TChris is guest-hosting at Talk Left and posted a great editorial by one of the best on the bench, Federal District Court Judge Nancy Gertner. I can't claim to know her well, however I did deal with her back when she was still a practicing attorney and have been following her rise through the judicial hierarchy ever since. She's been a wise and courageous jurist and I would love to see her fill the next vacancy on the First Circuit.

Her editorial addresses Bush's proposal to increase the funding for programs designed to assist inmates in re-entering private life. Judge Gertner notes the thought is laudable but the current policies offer too little, too late.

I have seen the impact of imprisonment on the human beings I sentence. As a federal judge, I take pains to monitor these men and women after their release from prison. I visit the programs that our Probation Office uses for ex-offenders to support their efforts to restart their lives.

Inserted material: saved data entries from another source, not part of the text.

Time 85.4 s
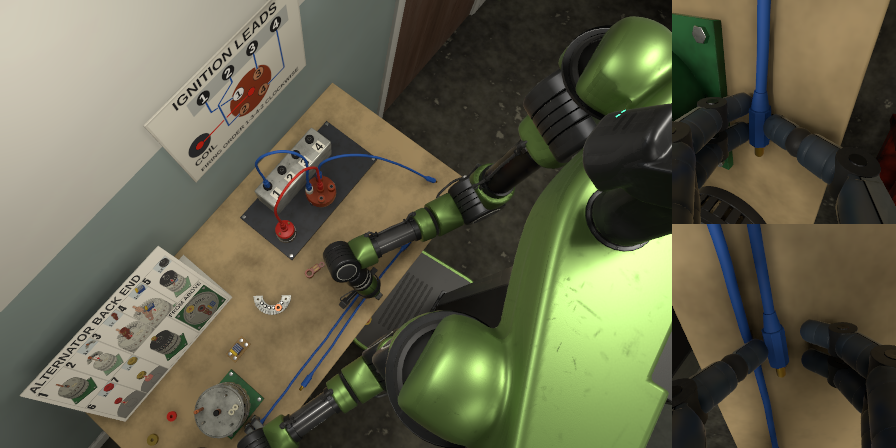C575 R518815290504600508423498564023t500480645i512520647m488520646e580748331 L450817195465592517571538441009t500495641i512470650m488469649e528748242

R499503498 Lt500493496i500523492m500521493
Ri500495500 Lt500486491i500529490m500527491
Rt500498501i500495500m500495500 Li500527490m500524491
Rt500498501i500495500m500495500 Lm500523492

She notes retraining is a difficult task, made almost impossible by mandatory minimum sentencing and BoP's policy on releasing the inmates into the programs such as half-way houses.

The problem is that the policies our government has implemented, long before those prison gates are open, undermine a prisoner's opportunity for a second chance. Too many prisoners are serving sentences that are too long under conditions that are not remotely conducive to rehabilitation. We must change our approach long before reentry.

....Lengthy prison terms undermine an offender's chances for a meaningful life after prison. They destroy communities and decimate families that are already struggling, especially in our inner-cities. And from those decimated communities comes more crime.

....On Christmas Eve 2002, the Bureau of Prison announced that it would no longer place offenders who are six months before the end of their prison term to half-way houses; they now must wait until they have reached the last 10 percent of their terms, no matter how short a time that is. Nor would the bureau allow nonviolent offenders sentenced to short terms to be placed in the halfway houses either.


The halfway houses (which cost the taxpayer far less than keeping inmates caged) are now closing for lack of referrals and Bush wants to replace them with "faith based" groups. (I wonder if he means all those evangelists like Jimmy Swaggart that used to be on television?) The Honorable Judge suggests this is unlikely to bridge the gap.

In fact, talk of "reentry" seems to many to be a cruel joke in a society where the race to punish has made it next to impossible for ex-offenders to get public assistance or qualify for a host of government programs.

I think Bush is just paying lip service to the issue but I am glad he's addressing it. With well over two million people in some kind of prison, and close to half of those in the federal system being non-violent offenders, prison reform that allowed their release would spike the unemployment rolls. Better social services while they're incarcerated could solve that problem.